Semi Join small table to large table is a variant of the REUDCE join the map phase filters out fields that do not require a join equivalent to HIVW SQL plus where to filter SMB join (sort merge bucket)

The purpose of SMB existence is mainly to solve the problem of join between large table and large table, in fact, the bucket is to turn the large table into a "small table", then map-side join solution, this is a typical divide and conquer thought.

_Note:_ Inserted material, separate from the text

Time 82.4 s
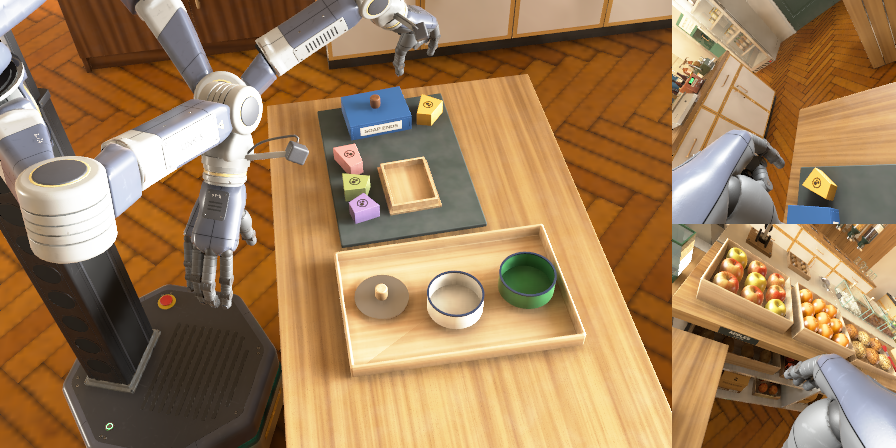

Set hive.enforce.bucketing=true;
Set hive.enforce.sorting=true;

Table Optimization Data goal: Gather the same data as much as possible

Contact Us

The content source of this page is from Internet, which doesn't represent Alibaba Cloud's opinion; products and services mentioned on that page don't have any relationship with Alibaba Cloud. If the content of the page makes you feel confusing, please write us an email, we will handle the problem within 5 days after receiving your email.

If you find any instances of plagiarism from the community, please send an email to: info-contact@alibabacloud.com and provide relevant evidence. A staff member will contact you within 5 working days.

A Free Trial That Lets You Build Big!

Start building with 50+ products and up to 12 months usage for Elastic Compute Service

  • Sales Support

    1 on 1 presale consultation

  • After-Sales Support

    24/7 Technical Support 6 Free Tickets per Quarter Faster Response

  • Alibaba Cloud offers highly flexible support services tailored to meet your exact needs.